For me, my fascination with “it” became the most important Isaac in my life. I am forever changed by the Abraham sacrificing Isaac narrative in Genesis. As I was studying that last year, it became clear to me that God will forever be asking for my “Isaacs” until I am fully willing to live open handed and fully trusting in Him.

Now I don’t know how to explain the kind of ownership I felt I had to that sense of destiny. Did God promise that for me? I don’t really know but I will tell you at the time I felt it was my God-given calling in life to do something big. It’s a funny thing about people that do big things for the kingdom, many times you either don’t know who they are or they just have no idea the scope of what they’re doing!

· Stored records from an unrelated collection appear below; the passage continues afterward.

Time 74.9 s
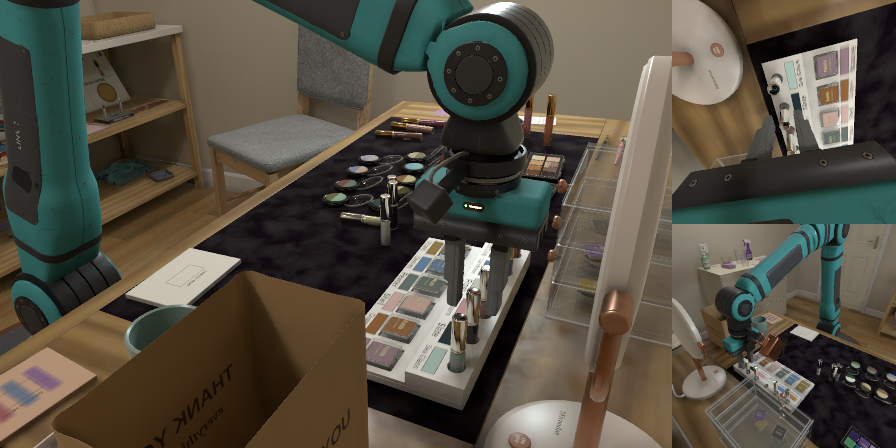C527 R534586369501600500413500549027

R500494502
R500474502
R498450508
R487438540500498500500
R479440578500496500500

Regardless, let’s operate on the foundation that I truly believe “destiny” was an amazing, special gift from the Lord. It was precious, it was a responsibility, it was a calling. When we look at Abraham in Genesis, the promise of the Lord was not just “for a son.” The promise was very clearly Isaac. Isaac was the promise, the future the generational promise was to be fulfilled through him.
Abraham didn’t ask for it to be Isaac, he didn’t even ask to have a legacy! God was the one who volunteered and gave….and asked for it back.

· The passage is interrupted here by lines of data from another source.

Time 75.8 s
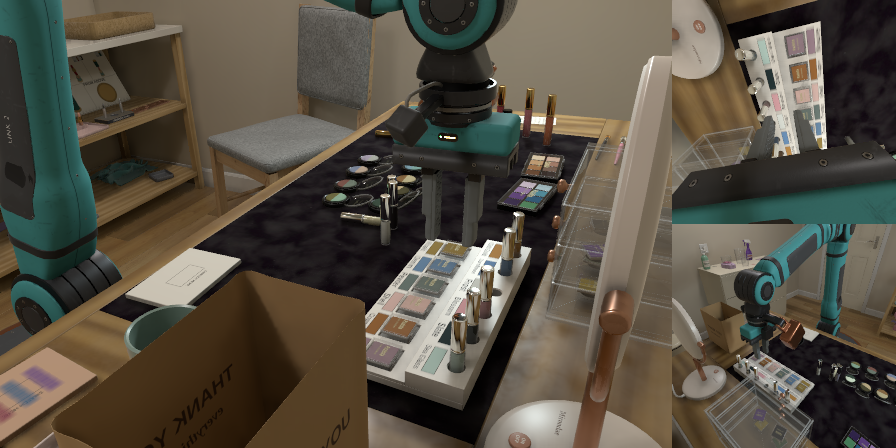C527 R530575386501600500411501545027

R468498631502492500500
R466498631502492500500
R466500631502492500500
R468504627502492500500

I mean what audacity! God asking for the very thing promised back! It wasn’t like God asked for his wealth, health, lifelong servitude, etc. He asked for the one thing that mattered above all. Funny how “it” usually falls into that category for us.
In Hebrews 11 it says “Abraham reasoned that God could raise the dead.” There was no promise there was no “calling God’s bluff.” It was three days of walking into the wilderness intent on sacrificing that which was most important. It was terrifying, saddening, maddening, illogical and a host of other extreme emotions.
So what.
What could that possibly mean to the way I live my life? If God has control of my destiny, then He’s responsible to get me where I need to be right? My response is to GO where He wants me to go and one day I might just find myself enjoying where He takes me!